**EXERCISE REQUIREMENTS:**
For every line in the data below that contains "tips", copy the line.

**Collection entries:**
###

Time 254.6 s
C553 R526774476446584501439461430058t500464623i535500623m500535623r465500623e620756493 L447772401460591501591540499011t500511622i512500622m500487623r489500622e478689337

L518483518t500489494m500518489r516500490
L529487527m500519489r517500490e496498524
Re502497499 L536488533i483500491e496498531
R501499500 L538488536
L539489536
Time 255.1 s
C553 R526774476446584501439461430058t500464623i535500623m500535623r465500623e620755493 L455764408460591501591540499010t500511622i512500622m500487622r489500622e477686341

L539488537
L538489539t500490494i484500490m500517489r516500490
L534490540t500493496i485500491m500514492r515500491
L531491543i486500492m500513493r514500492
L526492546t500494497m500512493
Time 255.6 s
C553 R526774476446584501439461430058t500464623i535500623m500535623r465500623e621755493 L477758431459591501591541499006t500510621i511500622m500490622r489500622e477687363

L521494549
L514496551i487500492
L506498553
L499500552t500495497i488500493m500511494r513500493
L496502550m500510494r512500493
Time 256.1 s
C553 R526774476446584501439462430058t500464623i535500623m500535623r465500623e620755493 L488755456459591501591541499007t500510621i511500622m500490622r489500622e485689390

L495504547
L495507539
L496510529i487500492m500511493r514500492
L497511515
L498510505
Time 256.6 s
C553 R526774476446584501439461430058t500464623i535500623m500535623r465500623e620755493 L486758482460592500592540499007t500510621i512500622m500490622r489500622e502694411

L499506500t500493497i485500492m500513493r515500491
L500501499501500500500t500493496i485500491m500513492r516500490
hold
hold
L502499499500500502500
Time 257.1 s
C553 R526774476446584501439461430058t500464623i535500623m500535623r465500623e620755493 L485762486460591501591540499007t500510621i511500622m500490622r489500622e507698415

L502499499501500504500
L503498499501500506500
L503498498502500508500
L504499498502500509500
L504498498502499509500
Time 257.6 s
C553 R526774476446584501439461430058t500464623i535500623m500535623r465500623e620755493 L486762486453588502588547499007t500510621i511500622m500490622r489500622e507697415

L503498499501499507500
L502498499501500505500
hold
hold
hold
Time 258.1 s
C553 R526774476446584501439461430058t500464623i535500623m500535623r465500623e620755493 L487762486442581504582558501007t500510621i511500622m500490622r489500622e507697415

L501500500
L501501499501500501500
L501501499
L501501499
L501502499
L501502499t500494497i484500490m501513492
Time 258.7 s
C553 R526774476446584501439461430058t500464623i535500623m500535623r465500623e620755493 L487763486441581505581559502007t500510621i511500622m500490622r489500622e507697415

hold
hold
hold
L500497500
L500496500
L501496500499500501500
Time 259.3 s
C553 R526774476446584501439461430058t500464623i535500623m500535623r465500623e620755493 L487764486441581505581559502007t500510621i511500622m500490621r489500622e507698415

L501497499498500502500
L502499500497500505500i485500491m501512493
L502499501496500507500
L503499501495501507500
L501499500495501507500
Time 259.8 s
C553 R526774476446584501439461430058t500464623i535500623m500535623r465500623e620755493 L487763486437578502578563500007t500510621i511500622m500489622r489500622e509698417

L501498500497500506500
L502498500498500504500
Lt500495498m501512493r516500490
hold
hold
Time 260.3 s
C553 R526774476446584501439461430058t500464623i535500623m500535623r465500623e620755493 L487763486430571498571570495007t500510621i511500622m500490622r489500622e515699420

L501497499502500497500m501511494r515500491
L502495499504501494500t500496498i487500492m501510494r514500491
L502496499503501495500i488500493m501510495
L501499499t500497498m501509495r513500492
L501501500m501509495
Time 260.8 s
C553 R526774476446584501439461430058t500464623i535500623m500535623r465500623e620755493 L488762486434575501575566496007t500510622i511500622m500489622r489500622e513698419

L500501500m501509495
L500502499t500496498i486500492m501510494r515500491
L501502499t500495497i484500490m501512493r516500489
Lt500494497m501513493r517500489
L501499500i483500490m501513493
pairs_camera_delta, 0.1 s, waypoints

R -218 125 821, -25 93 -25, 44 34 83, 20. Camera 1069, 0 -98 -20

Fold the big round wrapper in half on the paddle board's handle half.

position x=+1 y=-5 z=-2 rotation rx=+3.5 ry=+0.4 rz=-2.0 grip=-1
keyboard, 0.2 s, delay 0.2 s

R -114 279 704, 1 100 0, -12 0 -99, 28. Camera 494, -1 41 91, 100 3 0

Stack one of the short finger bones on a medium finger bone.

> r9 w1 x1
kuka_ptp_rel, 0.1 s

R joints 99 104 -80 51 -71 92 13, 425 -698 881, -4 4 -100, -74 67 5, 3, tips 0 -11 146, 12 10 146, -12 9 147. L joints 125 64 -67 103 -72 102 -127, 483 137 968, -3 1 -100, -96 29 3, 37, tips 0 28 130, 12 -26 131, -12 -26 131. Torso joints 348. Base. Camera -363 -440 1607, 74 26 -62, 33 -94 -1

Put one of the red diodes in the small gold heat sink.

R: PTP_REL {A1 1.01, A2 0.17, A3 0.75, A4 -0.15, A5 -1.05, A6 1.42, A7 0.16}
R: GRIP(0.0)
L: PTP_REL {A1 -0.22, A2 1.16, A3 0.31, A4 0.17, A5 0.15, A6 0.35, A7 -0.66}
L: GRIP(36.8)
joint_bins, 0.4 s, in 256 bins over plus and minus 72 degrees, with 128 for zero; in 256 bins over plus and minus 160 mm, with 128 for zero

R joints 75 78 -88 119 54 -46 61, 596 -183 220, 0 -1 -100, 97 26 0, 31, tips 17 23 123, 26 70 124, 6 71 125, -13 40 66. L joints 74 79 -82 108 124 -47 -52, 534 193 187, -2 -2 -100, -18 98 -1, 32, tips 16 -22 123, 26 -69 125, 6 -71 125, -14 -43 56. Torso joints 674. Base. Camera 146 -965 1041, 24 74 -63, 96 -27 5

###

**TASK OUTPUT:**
R joints 99 104 -80 51 -71 92 13, 425 -698 881, -4 4 -100, -74 67 5, 3, tips 0 -11 146, 12 10 146, -12 9 147. L joints 125 64 -67 103 -72 102 -127, 483 137 968, -3 1 -100, -96 29 3, 37, tips 0 28 130, 12 -26 131, -12 -26 131. Torso joints 348. Base. Camera -363 -440 1607, 74 26 -62, 33 -94 -1
R joints 75 78 -88 119 54 -46 61, 596 -183 220, 0 -1 -100, 97 26 0, 31, tips 17 23 123, 26 70 124, 6 71 125, -13 40 66. L joints 74 79 -82 108 124 -47 -52, 534 193 187, -2 -2 -100, -18 98 -1, 32, tips 16 -22 123, 26 -69 125, 6 -71 125, -14 -43 56. Torso joints 674. Base. Camera 146 -965 1041, 24 74 -63, 96 -27 5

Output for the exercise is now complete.